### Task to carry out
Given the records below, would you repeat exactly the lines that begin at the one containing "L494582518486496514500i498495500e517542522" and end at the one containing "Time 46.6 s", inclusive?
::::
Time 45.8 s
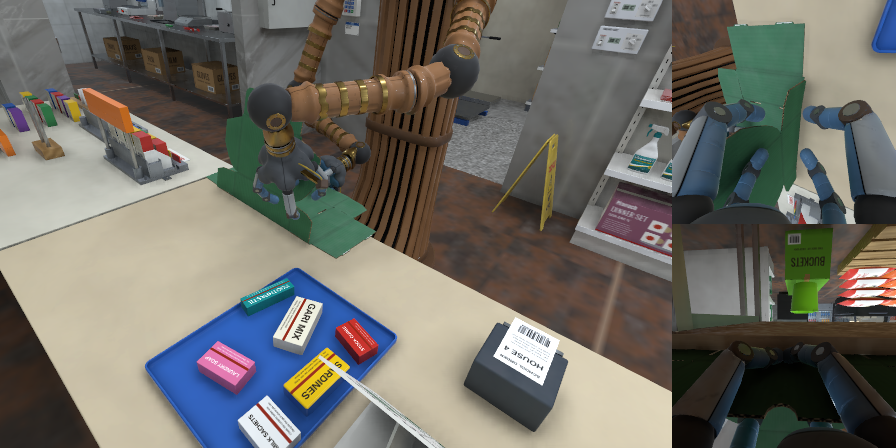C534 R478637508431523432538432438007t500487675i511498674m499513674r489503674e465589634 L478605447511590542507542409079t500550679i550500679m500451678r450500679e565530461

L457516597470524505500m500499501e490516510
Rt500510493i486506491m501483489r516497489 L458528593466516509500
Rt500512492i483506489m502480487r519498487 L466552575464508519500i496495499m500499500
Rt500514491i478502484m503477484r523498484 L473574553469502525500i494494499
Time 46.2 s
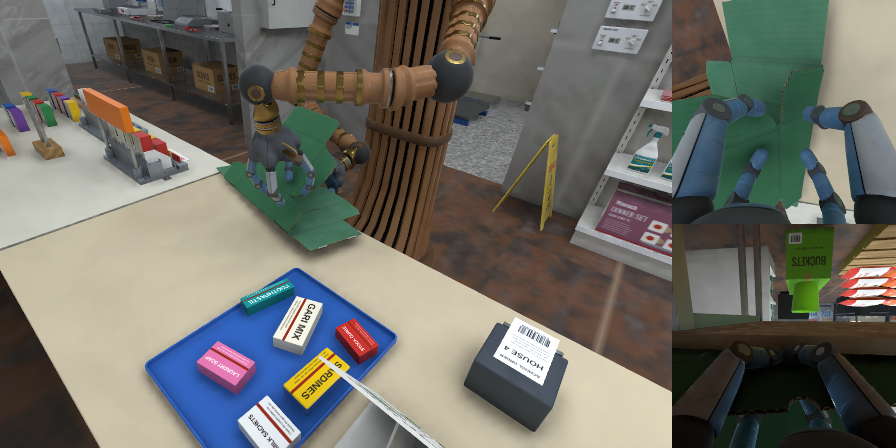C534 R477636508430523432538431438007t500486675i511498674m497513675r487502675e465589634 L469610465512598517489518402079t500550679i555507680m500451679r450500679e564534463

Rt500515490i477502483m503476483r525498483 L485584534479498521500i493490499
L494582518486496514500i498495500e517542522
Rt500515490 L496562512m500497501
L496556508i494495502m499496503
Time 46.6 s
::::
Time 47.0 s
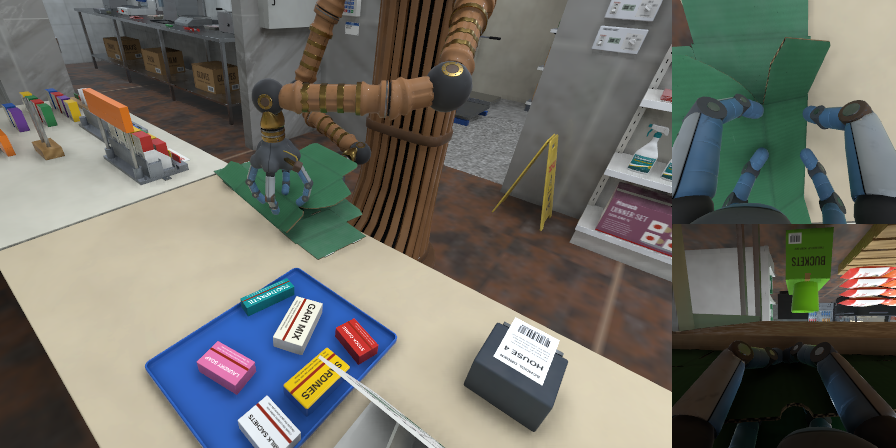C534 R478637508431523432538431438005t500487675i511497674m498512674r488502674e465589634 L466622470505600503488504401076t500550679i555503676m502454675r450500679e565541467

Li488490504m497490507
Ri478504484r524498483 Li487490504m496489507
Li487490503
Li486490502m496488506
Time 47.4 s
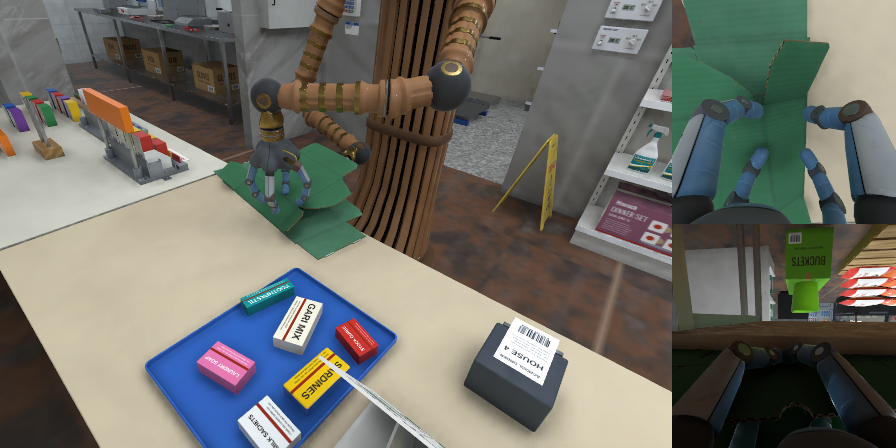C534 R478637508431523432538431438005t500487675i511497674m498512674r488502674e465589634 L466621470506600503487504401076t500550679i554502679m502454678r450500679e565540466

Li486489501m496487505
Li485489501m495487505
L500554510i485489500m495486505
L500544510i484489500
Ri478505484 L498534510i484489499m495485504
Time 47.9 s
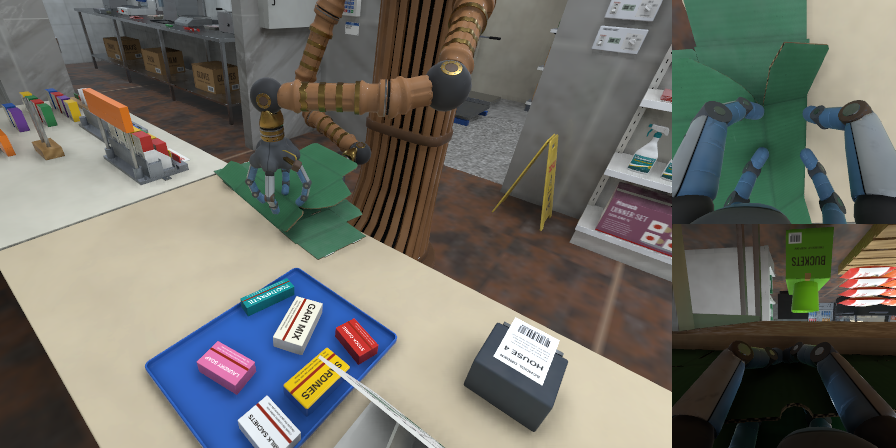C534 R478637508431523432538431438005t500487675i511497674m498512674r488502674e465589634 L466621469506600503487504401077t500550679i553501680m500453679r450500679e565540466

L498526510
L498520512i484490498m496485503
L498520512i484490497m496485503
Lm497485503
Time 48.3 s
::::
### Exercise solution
L494582518486496514500i498495500e517542522
Rt500515490 L496562512m500497501
L496556508i494495502m499496503
Time 46.6 s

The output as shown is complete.